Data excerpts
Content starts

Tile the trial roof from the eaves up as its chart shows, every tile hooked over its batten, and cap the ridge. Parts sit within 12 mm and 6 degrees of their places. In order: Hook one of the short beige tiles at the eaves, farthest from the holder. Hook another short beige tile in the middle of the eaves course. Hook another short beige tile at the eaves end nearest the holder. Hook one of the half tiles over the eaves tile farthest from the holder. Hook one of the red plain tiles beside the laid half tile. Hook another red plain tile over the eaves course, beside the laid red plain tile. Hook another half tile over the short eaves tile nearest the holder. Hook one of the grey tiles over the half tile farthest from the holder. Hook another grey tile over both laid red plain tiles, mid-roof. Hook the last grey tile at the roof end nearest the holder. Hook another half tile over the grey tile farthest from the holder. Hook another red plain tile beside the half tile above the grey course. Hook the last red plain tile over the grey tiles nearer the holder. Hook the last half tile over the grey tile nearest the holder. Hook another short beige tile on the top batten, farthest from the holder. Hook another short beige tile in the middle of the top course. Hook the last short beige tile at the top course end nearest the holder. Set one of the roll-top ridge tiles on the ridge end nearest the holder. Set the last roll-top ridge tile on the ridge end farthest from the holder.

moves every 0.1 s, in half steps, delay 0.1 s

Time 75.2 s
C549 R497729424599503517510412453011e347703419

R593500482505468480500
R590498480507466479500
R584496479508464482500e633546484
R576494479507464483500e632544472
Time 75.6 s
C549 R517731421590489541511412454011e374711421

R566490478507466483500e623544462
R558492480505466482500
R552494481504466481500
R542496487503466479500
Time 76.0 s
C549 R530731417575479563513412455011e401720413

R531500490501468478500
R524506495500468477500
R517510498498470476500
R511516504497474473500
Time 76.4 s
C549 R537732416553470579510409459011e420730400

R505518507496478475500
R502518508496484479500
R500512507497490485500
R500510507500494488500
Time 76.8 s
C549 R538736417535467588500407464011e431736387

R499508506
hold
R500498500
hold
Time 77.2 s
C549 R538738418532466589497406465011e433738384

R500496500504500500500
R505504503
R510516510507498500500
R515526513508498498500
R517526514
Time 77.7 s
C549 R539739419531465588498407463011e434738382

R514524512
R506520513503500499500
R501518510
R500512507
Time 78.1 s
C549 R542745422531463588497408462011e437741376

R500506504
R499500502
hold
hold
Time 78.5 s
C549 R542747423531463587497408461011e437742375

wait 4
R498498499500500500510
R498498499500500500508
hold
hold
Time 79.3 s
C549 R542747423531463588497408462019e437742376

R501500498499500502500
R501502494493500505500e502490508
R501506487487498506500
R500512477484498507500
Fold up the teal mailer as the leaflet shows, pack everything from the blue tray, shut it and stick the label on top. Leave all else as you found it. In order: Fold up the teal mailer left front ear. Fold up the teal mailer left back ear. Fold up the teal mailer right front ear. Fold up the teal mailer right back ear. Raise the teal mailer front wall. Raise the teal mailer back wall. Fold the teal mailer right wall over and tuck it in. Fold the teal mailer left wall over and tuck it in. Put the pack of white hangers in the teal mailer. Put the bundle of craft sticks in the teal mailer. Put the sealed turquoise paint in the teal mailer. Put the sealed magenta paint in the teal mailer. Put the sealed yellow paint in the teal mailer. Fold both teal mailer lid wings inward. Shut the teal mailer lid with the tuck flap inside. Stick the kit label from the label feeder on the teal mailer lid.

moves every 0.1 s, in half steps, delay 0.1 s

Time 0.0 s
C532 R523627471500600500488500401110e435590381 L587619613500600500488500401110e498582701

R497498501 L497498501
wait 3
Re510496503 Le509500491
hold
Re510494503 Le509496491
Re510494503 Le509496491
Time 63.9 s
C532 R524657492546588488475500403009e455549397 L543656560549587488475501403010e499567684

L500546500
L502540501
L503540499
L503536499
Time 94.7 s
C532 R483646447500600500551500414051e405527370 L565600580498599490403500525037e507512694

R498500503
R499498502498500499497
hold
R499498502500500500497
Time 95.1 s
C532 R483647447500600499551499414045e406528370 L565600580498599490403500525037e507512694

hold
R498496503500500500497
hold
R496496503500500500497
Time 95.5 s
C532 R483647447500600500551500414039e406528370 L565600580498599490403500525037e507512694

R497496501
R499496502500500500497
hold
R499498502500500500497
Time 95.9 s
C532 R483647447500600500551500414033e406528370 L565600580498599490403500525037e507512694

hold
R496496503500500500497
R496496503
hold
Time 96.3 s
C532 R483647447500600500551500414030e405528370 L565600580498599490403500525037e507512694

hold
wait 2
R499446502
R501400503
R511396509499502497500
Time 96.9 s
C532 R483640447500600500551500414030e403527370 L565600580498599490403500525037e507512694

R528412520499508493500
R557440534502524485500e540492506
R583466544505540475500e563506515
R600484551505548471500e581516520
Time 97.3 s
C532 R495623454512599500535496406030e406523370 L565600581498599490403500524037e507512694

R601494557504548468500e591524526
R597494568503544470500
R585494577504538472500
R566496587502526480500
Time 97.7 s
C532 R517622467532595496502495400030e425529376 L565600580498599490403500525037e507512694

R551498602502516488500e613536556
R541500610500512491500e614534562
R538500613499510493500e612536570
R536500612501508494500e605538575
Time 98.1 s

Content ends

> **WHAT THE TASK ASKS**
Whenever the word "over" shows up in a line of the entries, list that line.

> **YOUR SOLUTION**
Tile the trial roof from the eaves up as its chart shows, every tile hooked over its batten, and cap the ridge. Parts sit within 12 mm and 6 degrees of their places. In order: Hook one of the short beige tiles at the eaves, farthest from the holder. Hook another short beige tile in the middle of the eaves course. Hook another short beige tile at the eaves end nearest the holder. Hook one of the half tiles over the eaves tile farthest from the holder. Hook one of the red plain tiles beside the laid half tile. Hook another red plain tile over the eaves course, beside the laid red plain tile. Hook another half tile over the short eaves tile nearest the holder. Hook one of the grey tiles over the half tile farthest from the holder. Hook another grey tile over both laid red plain tiles, mid-roof. Hook the last grey tile at the roof end nearest the holder. Hook another half tile over the grey tile farthest from the holder. Hook another red plain tile beside the half tile above the grey course. Hook the last red plain tile over the grey tiles nearer the holder. Hook the last half tile over the grey tile nearest the holder. Hook another short beige tile on the top batten, farthest from the holder. Hook another short beige tile in the middle of the top course. Hook the last short beige tile at the top course end nearest the holder. Set one of the roll-top ridge tiles on the ridge end nearest the holder. Set the last roll-top ridge tile on the ridge end farthest from the holder.
Fold up the teal mailer as the leaflet shows, pack everything from the blue tray, shut it and stick the label on top. Leave all else as you found it. In order: Fold up the teal mailer left front ear. Fold up the teal mailer left back ear. Fold up the teal mailer right front ear. Fold up the teal mailer right back ear. Raise the teal mailer front wall. Raise the teal mailer back wall. Fold the teal mailer right wall over and tuck it in. Fold the teal mailer left wall over and tuck it in. Put the pack of white hangers in the teal mailer. Put the bundle of craft sticks in the teal mailer. Put the sealed turquoise paint in the teal mailer. Put the sealed magenta paint in the teal mailer. Put the sealed yellow paint in the teal mailer. Fold both teal mailer lid wings inward. Shut the teal mailer lid with the tuck flap inside. Stick the kit label from the label feeder on the teal mailer lid.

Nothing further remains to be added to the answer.